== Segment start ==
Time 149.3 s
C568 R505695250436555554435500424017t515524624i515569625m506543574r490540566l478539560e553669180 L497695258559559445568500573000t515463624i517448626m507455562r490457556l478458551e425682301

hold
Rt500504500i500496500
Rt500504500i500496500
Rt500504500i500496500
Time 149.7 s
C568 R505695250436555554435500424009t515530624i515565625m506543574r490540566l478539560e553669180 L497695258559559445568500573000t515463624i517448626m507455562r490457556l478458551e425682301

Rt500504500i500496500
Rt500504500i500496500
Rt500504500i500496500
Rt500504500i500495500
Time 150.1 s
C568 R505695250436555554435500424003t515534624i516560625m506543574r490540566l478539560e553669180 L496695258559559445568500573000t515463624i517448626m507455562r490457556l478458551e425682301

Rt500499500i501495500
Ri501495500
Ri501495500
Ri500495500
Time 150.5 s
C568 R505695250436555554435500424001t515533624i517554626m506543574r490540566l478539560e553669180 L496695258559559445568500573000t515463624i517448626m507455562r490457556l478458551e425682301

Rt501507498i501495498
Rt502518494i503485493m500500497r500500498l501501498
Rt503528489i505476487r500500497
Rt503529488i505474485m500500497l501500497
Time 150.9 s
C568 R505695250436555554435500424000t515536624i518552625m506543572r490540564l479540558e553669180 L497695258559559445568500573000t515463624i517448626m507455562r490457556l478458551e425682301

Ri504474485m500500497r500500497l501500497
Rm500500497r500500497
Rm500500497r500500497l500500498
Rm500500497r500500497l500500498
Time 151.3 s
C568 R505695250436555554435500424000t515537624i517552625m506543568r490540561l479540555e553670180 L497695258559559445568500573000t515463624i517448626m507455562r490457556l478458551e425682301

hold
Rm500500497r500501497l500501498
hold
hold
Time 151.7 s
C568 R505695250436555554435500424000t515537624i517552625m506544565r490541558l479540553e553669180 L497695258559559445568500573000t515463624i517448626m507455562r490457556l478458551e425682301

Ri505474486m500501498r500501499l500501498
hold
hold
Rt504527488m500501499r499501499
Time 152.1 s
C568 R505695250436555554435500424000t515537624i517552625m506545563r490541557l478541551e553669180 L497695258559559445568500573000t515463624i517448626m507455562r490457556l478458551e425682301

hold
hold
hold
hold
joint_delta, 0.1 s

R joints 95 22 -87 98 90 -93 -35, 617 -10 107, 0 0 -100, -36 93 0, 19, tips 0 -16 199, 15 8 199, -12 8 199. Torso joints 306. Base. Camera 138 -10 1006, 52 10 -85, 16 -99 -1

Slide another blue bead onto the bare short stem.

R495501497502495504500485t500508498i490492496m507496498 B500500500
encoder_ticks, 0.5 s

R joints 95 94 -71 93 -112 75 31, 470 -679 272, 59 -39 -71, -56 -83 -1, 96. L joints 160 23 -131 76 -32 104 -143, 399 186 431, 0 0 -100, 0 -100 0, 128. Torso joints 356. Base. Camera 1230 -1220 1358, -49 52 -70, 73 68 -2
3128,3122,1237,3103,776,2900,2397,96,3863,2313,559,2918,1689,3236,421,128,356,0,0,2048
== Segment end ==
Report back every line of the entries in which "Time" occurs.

Time 149.3 s
Time 149.7 s
Time 150.1 s
Time 150.5 s
Time 150.9 s
Time 151.3 s
Time 151.7 s
Time 152.1 s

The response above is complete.